Wednesday 20 January 2016

Unquenchable Hunger

     In a healthy society, individuals are appropriately nurtured in their formative years to know that excessive: working, shopping, drinking, gambling, sex, etc cannot provide the profound peace & happiness that we all seek. See: http://jglovas.wix.com/awarenessnow#!Seeking-Authenticity/c17jj/569e31530cf2d42376d4d8f6
     Our society is far from healthy, desperately lacking nurturing supports, and actively promoting every form of unhealthy excess. On the excellent radio program "Ideas", Alan Lightman pointed out one of the causes of excessive shopping in our society:

     “More work is required to pay for more consumption fuelled by more production in an endless, vicious cycle. 
     And what is it that we are consuming so voraciously? What impels us to work faster and longer hours, even in the face of higher efficiency? What are these burning material needs, when Americans have become wealthier and wealthier, more than doubling their real income per person in the last 50 years? 
     One of the methods of capitalism is to create demand for its product, even when that demand did not previously exist. I was astonished to read this aim so unabashedly spelled out by Charles Kettering, a major inventor and general of GM Research Labs. In 1929, at the beginning of the automobile industry in the United States, Mr. Kettering wrote in Nation’s Business Magazine that business must create ‘a dissatisfied consumer’ and ‘keep the consumer dissatisfied.’ A more recent example of the same idea was voiced by the economist John Kenneth Galbraith, as he surveyed the future of capitalism in an ever wealthier America.
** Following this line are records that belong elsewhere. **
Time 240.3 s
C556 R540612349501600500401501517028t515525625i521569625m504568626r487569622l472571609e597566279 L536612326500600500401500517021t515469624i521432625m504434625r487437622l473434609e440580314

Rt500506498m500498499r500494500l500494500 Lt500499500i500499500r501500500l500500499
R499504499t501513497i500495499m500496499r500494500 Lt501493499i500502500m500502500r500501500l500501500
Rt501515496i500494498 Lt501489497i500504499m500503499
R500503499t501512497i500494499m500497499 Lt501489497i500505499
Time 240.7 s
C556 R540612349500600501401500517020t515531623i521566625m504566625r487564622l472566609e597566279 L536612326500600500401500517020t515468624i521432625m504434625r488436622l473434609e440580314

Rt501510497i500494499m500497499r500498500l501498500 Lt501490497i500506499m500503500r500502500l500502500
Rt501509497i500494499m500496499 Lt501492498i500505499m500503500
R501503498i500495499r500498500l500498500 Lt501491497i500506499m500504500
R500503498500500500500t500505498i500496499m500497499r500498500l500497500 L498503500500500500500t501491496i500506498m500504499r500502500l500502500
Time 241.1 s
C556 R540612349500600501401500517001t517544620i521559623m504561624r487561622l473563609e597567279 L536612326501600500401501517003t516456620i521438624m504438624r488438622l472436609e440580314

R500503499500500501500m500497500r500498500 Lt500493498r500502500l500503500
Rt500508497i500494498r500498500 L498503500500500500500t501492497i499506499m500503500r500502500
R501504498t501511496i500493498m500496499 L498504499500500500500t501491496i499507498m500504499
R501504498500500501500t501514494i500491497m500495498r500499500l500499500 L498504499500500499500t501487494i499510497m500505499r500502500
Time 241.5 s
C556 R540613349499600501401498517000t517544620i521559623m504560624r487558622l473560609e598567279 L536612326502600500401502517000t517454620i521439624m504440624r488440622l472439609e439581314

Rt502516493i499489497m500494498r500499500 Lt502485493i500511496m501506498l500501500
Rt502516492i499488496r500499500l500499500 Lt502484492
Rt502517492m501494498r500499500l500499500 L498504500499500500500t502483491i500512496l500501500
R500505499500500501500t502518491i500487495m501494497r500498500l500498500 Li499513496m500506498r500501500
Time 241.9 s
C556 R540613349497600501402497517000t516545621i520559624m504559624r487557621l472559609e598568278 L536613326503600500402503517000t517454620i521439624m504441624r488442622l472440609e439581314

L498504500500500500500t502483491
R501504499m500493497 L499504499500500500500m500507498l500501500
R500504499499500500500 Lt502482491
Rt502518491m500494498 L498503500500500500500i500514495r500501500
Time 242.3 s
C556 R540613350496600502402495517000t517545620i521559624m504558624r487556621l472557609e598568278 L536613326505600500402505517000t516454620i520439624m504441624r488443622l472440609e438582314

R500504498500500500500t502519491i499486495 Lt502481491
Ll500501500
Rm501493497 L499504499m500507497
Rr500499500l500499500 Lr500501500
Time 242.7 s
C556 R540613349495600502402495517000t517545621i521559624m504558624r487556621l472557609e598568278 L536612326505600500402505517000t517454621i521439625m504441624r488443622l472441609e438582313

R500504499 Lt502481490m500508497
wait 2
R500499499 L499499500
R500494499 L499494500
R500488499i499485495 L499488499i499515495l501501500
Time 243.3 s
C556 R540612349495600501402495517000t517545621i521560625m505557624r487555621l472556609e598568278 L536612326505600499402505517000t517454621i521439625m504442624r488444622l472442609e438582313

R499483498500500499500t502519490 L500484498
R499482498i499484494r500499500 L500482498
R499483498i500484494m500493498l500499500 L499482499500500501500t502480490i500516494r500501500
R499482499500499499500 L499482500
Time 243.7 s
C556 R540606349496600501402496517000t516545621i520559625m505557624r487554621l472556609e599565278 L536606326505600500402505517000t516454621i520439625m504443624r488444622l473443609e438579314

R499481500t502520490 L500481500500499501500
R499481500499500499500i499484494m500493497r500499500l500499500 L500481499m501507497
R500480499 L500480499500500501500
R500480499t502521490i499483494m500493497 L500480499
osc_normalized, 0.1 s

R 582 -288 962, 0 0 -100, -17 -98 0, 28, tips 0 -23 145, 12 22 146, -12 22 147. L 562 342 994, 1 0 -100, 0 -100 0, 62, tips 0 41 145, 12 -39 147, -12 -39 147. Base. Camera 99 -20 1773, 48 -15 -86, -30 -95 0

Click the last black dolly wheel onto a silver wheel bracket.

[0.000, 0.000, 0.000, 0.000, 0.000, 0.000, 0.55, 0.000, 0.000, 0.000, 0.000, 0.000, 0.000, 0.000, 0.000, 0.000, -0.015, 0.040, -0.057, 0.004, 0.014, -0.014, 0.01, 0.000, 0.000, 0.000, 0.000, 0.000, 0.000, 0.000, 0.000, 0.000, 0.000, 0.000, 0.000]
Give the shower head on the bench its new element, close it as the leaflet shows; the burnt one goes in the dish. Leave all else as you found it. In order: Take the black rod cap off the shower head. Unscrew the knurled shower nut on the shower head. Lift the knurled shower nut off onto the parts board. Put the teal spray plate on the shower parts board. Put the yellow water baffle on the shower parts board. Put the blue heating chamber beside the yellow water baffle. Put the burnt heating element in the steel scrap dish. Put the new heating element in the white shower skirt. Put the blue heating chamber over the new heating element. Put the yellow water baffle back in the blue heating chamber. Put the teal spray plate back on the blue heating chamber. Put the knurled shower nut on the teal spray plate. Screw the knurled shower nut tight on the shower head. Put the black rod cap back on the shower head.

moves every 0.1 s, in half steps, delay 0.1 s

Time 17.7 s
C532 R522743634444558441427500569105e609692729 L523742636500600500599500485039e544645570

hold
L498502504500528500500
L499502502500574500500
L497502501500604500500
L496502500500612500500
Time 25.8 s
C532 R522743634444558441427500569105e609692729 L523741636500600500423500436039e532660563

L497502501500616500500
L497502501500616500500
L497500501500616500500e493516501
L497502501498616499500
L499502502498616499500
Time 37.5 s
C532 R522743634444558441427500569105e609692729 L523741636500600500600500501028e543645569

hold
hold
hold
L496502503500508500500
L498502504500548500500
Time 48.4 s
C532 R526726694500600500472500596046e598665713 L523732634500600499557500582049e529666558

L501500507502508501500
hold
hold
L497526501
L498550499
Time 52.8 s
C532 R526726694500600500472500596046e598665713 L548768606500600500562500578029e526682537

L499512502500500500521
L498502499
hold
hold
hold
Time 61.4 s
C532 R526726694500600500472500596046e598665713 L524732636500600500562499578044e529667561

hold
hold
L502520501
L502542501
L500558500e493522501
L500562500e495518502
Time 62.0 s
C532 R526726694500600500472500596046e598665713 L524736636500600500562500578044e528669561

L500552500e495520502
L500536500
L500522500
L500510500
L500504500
In his book The Affluent Society, in 1984, Galbraith writes that, in modern America, production will have to ‘create the wants it seeks to satisfy.’ In short, a large part of our consumption is what we are told to consume, told that we need, and the cycle continues.” 
       Alan Lightman. "The World is Too Much With Me: Finding Private Space in a Wired World." Second Annual Hart House Lecture, University of Toronto, aired on the CBC Radio program Ideas, April 18, 2002. www.cbc.ca/ideas



Tuesday 12 January 2016

Experts Trying to Hide Deficiencies

     Health-care professionals strive mightily to become competent, then proudly display their competence - hence the popularity of specialization & sub-specialization. The more minutely specialized one's area of training, the more sought-after are one's services, and the less one is subject to criticism from patients & colleagues.
     Of course the more time & effort expended in gaining specialized competence, the less time & effort remains to acquire general life skills. As a result, most of us haven't lead a balanced life since we were kids. Physical exercise, sleep & nutrition are not the only areas in which we're deficient. See: http://healthyhealers.blogspot.ca/search?q=maturation
     Because we become so tightly identified with the persona of "the one who knows", we become increasingly sensitive about our ignorance of the many life-skills we've ignored. This is problematic of course, not only in our family & social life, but also professionally.
     Defensiveness of our ignorance about subjects outside of our specialized area is often manifested as swaggering condemnation of basically anything outside of our own sub-specialty - the humanities, mental-health, social work, nursing, physiotherapy, spirituality, etc - are all targets. See: http://healthyhealers.blogspot.ca/2012/07/soft-skills-undervalued.html
     Since such attitudes are politically incorrect, the condemnation happens behind closed doors - the "hidden curriculum" - it's toxic effects are part of professional socialization. See: http://healthyhealers.blogspot.ca/search?q=hidden+curriculum

     Fear of our own ignorance, hubris, and our unwillingness to step-up to acquire competence in practical wisdom, condemns too many of us to become grumbling backroom cynics - "nattering nabobs of negativity." Surely health-care professionals can rise above that!